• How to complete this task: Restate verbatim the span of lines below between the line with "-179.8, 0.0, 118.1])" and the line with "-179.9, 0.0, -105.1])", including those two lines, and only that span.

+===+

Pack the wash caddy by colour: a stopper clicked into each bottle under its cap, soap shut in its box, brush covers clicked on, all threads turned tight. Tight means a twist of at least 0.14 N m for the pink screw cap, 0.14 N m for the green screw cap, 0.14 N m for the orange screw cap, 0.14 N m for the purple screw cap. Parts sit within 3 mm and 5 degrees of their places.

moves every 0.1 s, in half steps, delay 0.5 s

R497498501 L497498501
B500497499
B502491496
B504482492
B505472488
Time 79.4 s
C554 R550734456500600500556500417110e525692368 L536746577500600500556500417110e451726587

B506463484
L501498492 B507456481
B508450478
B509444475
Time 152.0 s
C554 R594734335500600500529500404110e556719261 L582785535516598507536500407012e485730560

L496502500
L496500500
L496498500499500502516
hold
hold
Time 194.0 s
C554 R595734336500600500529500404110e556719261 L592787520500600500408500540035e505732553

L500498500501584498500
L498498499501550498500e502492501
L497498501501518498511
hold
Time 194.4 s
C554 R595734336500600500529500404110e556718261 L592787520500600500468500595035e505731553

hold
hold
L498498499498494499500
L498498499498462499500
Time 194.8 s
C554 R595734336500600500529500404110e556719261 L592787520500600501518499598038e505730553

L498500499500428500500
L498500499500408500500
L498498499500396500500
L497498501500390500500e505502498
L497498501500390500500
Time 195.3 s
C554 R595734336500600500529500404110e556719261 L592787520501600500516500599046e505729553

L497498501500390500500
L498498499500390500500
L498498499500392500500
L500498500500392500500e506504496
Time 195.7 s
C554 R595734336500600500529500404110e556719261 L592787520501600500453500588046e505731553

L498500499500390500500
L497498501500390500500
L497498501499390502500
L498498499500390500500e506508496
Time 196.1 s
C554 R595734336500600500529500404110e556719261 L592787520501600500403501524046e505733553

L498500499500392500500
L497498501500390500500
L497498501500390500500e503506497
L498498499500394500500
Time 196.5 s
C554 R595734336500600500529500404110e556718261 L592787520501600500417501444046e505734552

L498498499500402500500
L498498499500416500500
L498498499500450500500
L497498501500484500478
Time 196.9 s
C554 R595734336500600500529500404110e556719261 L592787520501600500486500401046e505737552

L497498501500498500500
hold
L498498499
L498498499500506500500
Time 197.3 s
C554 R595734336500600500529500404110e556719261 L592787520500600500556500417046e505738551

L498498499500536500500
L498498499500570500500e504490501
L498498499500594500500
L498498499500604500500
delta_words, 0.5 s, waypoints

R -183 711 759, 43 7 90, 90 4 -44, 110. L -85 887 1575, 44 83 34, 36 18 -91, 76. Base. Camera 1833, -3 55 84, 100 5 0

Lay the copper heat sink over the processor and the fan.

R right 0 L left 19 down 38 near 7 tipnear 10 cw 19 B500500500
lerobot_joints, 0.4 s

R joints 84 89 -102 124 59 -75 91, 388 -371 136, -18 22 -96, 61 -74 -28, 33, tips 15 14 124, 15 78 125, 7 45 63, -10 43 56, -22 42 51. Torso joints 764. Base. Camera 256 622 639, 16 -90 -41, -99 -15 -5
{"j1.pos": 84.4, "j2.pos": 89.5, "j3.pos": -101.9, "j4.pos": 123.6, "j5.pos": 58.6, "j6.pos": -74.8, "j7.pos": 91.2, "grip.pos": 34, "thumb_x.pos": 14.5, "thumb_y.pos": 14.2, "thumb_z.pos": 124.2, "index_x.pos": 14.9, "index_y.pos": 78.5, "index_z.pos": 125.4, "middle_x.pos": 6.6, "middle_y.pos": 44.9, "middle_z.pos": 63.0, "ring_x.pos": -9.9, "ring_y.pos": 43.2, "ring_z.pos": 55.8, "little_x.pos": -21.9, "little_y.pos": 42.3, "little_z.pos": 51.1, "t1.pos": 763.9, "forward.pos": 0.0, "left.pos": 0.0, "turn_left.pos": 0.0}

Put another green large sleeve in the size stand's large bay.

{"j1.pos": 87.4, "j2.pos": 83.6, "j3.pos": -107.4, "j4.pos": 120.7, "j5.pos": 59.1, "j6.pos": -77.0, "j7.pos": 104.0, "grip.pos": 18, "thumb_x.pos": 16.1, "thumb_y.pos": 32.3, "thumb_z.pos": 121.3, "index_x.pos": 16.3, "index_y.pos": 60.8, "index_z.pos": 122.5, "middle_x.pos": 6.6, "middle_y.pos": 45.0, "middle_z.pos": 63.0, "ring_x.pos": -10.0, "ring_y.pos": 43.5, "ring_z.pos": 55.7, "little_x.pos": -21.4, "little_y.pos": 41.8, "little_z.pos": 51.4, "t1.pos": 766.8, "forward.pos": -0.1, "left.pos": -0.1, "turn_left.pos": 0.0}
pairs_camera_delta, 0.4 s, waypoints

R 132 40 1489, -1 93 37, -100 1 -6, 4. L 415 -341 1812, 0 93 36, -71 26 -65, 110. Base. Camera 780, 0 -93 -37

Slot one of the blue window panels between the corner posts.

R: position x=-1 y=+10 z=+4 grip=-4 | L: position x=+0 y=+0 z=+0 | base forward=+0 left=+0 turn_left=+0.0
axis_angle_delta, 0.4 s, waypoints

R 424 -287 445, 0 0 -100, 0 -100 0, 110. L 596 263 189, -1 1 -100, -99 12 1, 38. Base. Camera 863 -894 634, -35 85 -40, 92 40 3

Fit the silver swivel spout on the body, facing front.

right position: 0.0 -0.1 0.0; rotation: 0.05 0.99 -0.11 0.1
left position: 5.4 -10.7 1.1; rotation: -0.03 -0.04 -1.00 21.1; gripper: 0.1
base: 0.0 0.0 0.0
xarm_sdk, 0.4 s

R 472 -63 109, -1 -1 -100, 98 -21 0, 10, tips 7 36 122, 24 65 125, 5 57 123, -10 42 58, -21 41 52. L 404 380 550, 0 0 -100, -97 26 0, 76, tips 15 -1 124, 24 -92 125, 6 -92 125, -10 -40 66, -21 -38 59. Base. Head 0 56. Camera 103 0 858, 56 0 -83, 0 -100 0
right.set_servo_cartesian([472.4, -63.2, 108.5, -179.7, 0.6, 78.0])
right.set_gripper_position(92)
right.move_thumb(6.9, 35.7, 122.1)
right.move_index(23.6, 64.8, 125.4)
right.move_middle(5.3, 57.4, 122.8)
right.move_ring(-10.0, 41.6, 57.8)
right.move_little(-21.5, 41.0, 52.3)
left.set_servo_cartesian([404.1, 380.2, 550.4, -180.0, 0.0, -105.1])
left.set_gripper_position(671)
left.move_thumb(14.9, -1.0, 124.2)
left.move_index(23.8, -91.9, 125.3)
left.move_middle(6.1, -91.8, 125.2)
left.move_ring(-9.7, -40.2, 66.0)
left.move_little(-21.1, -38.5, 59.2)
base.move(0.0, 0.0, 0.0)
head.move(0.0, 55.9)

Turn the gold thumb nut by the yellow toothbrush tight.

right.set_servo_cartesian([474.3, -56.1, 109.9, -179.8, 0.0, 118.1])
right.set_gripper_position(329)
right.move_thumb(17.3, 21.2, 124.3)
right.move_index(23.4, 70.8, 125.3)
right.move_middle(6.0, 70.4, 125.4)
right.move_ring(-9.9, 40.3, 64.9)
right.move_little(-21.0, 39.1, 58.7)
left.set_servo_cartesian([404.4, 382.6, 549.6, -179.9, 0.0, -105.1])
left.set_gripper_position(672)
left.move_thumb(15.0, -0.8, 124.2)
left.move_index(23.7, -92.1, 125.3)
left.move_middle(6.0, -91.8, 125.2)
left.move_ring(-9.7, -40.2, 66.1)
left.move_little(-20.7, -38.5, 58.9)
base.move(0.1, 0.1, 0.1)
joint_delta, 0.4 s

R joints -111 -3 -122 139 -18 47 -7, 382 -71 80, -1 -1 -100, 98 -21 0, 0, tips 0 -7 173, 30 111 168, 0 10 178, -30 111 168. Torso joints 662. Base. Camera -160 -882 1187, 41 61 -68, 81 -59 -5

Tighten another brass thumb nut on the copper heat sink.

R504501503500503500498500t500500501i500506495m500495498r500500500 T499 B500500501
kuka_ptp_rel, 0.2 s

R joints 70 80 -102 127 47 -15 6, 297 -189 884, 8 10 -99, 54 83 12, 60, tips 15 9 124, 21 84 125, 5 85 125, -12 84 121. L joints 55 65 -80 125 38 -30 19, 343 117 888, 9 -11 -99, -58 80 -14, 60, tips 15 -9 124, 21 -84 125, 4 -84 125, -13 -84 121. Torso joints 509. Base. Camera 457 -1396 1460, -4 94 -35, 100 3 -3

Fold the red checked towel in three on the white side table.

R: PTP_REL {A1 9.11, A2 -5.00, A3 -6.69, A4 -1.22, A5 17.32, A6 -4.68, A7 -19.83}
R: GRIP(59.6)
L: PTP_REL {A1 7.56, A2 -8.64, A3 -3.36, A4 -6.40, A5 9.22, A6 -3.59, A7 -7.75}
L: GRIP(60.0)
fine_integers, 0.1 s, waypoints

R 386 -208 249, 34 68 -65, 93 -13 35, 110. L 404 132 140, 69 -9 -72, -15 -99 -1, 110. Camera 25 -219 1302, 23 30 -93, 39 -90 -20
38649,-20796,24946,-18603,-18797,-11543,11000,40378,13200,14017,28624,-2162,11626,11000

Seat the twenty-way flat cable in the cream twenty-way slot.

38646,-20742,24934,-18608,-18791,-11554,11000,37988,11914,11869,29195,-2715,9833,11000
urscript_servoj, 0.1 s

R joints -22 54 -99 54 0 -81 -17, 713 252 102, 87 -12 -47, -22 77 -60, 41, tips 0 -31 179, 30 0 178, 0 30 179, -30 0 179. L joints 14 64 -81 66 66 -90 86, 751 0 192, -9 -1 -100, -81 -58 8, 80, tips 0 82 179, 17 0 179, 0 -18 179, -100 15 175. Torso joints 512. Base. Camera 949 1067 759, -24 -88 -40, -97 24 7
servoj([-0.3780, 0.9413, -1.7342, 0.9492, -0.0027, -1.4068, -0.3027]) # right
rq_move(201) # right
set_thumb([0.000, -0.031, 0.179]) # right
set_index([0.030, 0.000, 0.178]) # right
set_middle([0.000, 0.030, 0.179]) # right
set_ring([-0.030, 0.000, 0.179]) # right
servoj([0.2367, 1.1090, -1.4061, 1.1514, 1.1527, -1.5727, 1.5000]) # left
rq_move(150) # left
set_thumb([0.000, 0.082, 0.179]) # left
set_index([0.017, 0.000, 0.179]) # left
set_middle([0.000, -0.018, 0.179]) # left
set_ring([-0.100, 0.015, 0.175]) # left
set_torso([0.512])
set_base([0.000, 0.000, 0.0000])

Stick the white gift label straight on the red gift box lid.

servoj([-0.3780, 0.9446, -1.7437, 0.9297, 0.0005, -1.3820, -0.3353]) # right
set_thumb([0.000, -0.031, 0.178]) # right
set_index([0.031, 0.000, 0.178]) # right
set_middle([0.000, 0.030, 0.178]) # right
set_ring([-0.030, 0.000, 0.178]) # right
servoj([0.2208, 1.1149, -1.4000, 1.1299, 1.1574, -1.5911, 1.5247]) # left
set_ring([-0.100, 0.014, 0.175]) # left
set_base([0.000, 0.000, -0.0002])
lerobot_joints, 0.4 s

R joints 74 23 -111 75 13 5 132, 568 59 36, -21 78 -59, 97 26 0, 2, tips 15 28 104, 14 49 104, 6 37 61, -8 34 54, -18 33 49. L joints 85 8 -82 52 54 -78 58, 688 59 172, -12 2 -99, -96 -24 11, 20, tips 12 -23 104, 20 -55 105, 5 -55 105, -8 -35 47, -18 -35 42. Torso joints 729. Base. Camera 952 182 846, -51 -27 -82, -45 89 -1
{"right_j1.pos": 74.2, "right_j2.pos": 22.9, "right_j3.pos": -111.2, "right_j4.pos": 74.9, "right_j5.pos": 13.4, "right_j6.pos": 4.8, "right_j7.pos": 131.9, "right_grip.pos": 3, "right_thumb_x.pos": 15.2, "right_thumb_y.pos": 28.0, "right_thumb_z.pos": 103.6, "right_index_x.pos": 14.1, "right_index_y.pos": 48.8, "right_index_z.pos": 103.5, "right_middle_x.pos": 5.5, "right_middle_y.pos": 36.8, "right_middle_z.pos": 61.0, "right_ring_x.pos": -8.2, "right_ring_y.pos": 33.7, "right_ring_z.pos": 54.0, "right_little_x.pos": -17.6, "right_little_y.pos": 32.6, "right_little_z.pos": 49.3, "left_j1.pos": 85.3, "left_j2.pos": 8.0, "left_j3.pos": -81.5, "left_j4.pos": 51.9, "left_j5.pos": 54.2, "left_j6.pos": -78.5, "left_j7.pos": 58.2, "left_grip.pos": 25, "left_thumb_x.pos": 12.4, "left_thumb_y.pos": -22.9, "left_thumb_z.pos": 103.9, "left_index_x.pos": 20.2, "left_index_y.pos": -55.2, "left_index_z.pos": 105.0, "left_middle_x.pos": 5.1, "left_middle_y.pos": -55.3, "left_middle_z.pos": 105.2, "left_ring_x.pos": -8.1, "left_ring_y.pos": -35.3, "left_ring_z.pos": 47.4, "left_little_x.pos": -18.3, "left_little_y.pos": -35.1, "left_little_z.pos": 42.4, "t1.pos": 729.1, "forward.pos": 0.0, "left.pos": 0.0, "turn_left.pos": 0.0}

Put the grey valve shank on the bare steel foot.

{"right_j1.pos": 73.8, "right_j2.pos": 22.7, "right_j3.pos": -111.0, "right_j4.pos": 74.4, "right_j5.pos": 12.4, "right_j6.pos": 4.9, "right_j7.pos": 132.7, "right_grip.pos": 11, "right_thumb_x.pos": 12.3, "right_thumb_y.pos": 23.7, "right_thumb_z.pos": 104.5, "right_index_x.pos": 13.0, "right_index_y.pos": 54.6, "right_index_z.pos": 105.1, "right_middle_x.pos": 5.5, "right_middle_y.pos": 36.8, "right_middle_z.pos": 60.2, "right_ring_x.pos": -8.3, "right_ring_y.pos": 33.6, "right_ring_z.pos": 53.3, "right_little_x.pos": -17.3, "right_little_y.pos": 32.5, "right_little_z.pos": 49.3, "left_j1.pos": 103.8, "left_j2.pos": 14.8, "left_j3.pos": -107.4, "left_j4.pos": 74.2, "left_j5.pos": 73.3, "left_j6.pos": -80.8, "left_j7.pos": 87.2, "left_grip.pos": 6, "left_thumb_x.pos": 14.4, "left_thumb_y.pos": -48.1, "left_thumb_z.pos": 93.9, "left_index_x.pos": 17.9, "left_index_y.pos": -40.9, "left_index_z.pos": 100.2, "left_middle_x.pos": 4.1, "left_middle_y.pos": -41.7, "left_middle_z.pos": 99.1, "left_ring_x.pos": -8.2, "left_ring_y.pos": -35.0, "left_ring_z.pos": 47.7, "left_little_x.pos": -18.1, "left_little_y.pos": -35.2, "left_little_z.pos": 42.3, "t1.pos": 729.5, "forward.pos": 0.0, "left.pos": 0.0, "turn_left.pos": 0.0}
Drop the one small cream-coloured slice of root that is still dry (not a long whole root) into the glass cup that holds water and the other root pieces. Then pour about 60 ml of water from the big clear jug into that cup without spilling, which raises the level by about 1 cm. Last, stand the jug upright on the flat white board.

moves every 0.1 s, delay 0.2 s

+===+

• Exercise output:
right.set_servo_cartesian([474.3, -56.1, 109.9, -179.8, 0.0, 118.1])
right.set_gripper_position(329)
right.move_thumb(17.3, 21.2, 124.3)
right.move_index(23.4, 70.8, 125.3)
right.move_middle(6.0, 70.4, 125.4)
right.move_ring(-9.9, 40.3, 64.9)
right.move_little(-21.0, 39.1, 58.7)
left.set_servo_cartesian([404.4, 382.6, 549.6, -179.9, 0.0, -105.1])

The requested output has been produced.